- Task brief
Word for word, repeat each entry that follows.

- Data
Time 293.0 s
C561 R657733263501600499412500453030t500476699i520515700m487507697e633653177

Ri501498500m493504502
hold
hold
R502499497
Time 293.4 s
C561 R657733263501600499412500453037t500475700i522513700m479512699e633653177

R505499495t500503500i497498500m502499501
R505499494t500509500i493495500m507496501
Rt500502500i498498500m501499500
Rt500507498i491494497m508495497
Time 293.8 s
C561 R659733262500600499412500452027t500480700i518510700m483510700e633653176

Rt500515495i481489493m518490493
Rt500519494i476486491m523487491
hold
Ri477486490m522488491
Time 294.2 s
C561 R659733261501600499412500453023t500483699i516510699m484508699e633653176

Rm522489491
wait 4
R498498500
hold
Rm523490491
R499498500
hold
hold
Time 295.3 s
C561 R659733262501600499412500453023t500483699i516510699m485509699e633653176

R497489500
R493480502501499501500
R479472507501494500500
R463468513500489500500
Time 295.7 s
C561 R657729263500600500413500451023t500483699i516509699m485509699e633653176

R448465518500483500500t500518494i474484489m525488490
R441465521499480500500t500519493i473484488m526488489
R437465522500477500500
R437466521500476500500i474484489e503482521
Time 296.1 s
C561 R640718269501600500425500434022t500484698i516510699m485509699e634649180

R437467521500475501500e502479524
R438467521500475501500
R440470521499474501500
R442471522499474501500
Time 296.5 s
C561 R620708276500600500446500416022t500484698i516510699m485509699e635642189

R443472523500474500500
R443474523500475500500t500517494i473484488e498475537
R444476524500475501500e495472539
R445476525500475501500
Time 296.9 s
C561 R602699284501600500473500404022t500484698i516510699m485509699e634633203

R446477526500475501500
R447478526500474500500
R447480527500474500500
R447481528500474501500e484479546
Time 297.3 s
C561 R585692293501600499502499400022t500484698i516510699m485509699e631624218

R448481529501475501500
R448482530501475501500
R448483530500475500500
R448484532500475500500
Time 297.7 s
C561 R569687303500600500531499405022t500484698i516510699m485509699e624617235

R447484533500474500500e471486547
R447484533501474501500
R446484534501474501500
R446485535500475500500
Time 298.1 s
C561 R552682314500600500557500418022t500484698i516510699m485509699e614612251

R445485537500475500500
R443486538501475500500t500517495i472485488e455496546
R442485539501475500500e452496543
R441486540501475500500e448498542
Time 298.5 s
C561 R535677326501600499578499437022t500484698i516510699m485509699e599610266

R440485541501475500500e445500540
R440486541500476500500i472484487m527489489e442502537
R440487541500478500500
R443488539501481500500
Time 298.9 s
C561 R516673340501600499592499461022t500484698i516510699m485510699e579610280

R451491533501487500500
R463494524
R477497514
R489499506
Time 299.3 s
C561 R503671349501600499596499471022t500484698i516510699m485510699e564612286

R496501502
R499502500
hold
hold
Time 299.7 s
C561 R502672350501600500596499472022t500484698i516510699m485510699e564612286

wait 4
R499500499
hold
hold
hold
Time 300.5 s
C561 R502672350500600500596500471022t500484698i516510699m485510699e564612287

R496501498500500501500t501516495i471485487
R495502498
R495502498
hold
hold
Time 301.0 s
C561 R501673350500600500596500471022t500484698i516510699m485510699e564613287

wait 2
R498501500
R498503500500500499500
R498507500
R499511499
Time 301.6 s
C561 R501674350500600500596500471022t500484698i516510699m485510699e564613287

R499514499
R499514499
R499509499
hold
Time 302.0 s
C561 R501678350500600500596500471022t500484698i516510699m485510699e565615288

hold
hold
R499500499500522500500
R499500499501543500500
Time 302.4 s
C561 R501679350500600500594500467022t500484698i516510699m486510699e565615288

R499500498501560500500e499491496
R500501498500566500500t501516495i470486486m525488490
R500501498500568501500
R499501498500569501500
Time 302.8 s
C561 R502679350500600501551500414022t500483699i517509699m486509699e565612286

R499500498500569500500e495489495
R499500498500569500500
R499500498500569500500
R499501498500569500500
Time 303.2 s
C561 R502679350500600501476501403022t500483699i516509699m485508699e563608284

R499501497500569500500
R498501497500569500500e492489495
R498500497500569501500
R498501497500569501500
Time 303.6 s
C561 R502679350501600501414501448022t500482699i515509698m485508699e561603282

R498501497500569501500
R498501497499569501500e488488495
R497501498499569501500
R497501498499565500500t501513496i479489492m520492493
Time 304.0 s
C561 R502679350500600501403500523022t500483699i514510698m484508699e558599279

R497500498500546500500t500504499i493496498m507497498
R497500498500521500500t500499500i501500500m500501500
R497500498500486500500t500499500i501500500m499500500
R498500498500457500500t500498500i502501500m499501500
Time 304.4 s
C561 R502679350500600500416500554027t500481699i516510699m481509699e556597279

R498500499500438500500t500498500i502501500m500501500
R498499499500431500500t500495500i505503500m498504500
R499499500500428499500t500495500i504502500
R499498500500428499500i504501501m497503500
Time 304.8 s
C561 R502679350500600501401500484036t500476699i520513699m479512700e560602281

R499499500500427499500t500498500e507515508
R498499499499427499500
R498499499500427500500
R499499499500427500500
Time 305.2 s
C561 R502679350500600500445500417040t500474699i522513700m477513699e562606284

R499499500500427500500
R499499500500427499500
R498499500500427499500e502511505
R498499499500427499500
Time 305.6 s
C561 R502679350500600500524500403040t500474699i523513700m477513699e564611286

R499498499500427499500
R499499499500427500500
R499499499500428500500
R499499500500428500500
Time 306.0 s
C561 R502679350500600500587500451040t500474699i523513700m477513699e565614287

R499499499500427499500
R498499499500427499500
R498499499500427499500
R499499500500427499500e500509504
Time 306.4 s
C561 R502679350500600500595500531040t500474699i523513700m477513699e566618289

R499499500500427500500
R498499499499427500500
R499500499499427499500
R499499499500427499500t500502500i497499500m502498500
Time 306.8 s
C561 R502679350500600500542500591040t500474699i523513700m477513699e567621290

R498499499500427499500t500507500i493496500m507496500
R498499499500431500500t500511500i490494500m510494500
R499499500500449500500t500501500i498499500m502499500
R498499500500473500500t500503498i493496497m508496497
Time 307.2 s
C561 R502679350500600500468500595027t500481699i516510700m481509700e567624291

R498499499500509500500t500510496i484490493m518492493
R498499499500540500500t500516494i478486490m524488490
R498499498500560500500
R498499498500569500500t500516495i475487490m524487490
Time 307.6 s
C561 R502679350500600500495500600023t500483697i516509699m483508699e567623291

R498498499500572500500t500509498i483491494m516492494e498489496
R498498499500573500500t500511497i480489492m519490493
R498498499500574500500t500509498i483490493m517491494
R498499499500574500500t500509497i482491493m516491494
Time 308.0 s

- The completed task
Time 293.0 s
C561 R657733263501600499412500453030t500476699i520515700m487507697e633653177

Ri501498500m493504502
hold
hold
R502499497
Time 293.4 s
C561 R657733263501600499412500453037t500475700i522513700m479512699e633653177

R505499495t500503500i497498500m502499501
R505499494t500509500i493495500m507496501
Rt500502500i498498500m501499500
Rt500507498i491494497m508495497
Time 293.8 s
C561 R659733262500600499412500452027t500480700i518510700m483510700e633653176

Rt500515495i481489493m518490493
Rt500519494i476486491m523487491
hold
Ri477486490m522488491
Time 294.2 s
C561 R659733261501600499412500453023t500483699i516510699m484508699e633653176

Rm522489491
wait 4
R498498500
hold
Rm523490491
R499498500
hold
hold
Time 295.3 s
C561 R659733262501600499412500453023t500483699i516510699m485509699e633653176

R497489500
R493480502501499501500
R479472507501494500500
R463468513500489500500
Time 295.7 s
C561 R657729263500600500413500451023t500483699i516509699m485509699e633653176

R448465518500483500500t500518494i474484489m525488490
R441465521499480500500t500519493i473484488m526488489
R437465522500477500500
R437466521500476500500i474484489e503482521
Time 296.1 s
C561 R640718269501600500425500434022t500484698i516510699m485509699e634649180

R437467521500475501500e502479524
R438467521500475501500
R440470521499474501500
R442471522499474501500
Time 296.5 s
C561 R620708276500600500446500416022t500484698i516510699m485509699e635642189

R443472523500474500500
R443474523500475500500t500517494i473484488e498475537
R444476524500475501500e495472539
R445476525500475501500
Time 296.9 s
C561 R602699284501600500473500404022t500484698i516510699m485509699e634633203

R446477526500475501500
R447478526500474500500
R447480527500474500500
R447481528500474501500e484479546
Time 297.3 s
C561 R585692293501600499502499400022t500484698i516510699m485509699e631624218

R448481529501475501500
R448482530501475501500
R448483530500475500500
R448484532500475500500
Time 297.7 s
C561 R569687303500600500531499405022t500484698i516510699m485509699e624617235

R447484533500474500500e471486547
R447484533501474501500
R446484534501474501500
R446485535500475500500
Time 298.1 s
C561 R552682314500600500557500418022t500484698i516510699m485509699e614612251

R445485537500475500500
R443486538501475500500t500517495i472485488e455496546
R442485539501475500500e452496543
R441486540501475500500e448498542
Time 298.5 s
C561 R535677326501600499578499437022t500484698i516510699m485509699e599610266

R440485541501475500500e445500540
R440486541500476500500i472484487m527489489e442502537
R440487541500478500500
R443488539501481500500
Time 298.9 s
C561 R516673340501600499592499461022t500484698i516510699m485510699e579610280

R451491533501487500500
R463494524
R477497514
R489499506
Time 299.3 s
C561 R503671349501600499596499471022t500484698i516510699m485510699e564612286

R496501502
R499502500
hold
hold
Time 299.7 s
C561 R502672350501600500596499472022t500484698i516510699m485510699e564612286

wait 4
R499500499
hold
hold
hold
Time 300.5 s
C561 R502672350500600500596500471022t500484698i516510699m485510699e564612287

R496501498500500501500t501516495i471485487
R495502498
R495502498
hold
hold
Time 301.0 s
C561 R501673350500600500596500471022t500484698i516510699m485510699e564613287

wait 2
R498501500
R498503500500500499500
R498507500
R499511499
Time 301.6 s
C561 R501674350500600500596500471022t500484698i516510699m485510699e564613287

R499514499
R499514499
R499509499
hold
Time 302.0 s
C561 R501678350500600500596500471022t500484698i516510699m485510699e565615288

hold
hold
R499500499500522500500
R499500499501543500500
Time 302.4 s
C561 R501679350500600500594500467022t500484698i516510699m486510699e565615288

R499500498501560500500e499491496
R500501498500566500500t501516495i470486486m525488490
R500501498500568501500
R499501498500569501500
Time 302.8 s
C561 R502679350500600501551500414022t500483699i517509699m486509699e565612286

R499500498500569500500e495489495
R499500498500569500500
R499500498500569500500
R499501498500569500500
Time 303.2 s
C561 R502679350500600501476501403022t500483699i516509699m485508699e563608284

R499501497500569500500
R498501497500569500500e492489495
R498500497500569501500
R498501497500569501500
Time 303.6 s
C561 R502679350501600501414501448022t500482699i515509698m485508699e561603282

R498501497500569501500
R498501497499569501500e488488495
R497501498499569501500
R497501498499565500500t501513496i479489492m520492493
Time 304.0 s
C561 R502679350500600501403500523022t500483699i514510698m484508699e558599279

R497500498500546500500t500504499i493496498m507497498
R497500498500521500500t500499500i501500500m500501500
R497500498500486500500t500499500i501500500m499500500
R498500498500457500500t500498500i502501500m499501500
Time 304.4 s
C561 R502679350500600500416500554027t500481699i516510699m481509699e556597279

R498500499500438500500t500498500i502501500m500501500
R498499499500431500500t500495500i505503500m498504500
R499499500500428499500t500495500i504502500
R499498500500428499500i504501501m497503500
Time 304.8 s
C561 R502679350500600501401500484036t500476699i520513699m479512700e560602281

R499499500500427499500t500498500e507515508
R498499499499427499500
R498499499500427500500
R499499499500427500500
Time 305.2 s
C561 R502679350500600500445500417040t500474699i522513700m477513699e562606284

R499499500500427500500
R499499500500427499500
R498499500500427499500e502511505
R498499499500427499500
Time 305.6 s
C561 R502679350500600500524500403040t500474699i523513700m477513699e564611286

R499498499500427499500
R499499499500427500500
R499499499500428500500
R499499500500428500500
Time 306.0 s
C561 R502679350500600500587500451040t500474699i523513700m477513699e565614287

R499499499500427499500
R498499499500427499500
R498499499500427499500
R499499500500427499500e500509504
Time 306.4 s
C561 R502679350500600500595500531040t500474699i523513700m477513699e566618289

R499499500500427500500
R498499499499427500500
R499500499499427499500
R499499499500427499500t500502500i497499500m502498500
Time 306.8 s
C561 R502679350500600500542500591040t500474699i523513700m477513699e567621290

R498499499500427499500t500507500i493496500m507496500
R498499499500431500500t500511500i490494500m510494500
R499499500500449500500t500501500i498499500m502499500
R498499500500473500500t500503498i493496497m508496497
Time 307.2 s
C561 R502679350500600500468500595027t500481699i516510700m481509700e567624291

R498499499500509500500t500510496i484490493m518492493
R498499499500540500500t500516494i478486490m524488490
R498499498500560500500
R498499498500569500500t500516495i475487490m524487490
Time 307.6 s
C561 R502679350500600500495500600023t500483697i516509699m483508699e567623291

R498498499500572500500t500509498i483491494m516492494e498489496
R498498499500573500500t500511497i480489492m519490493
R498498499500574500500t500509498i483490493m517491494
R498499499500574500500t500509497i482491493m516491494
Time 308.0 s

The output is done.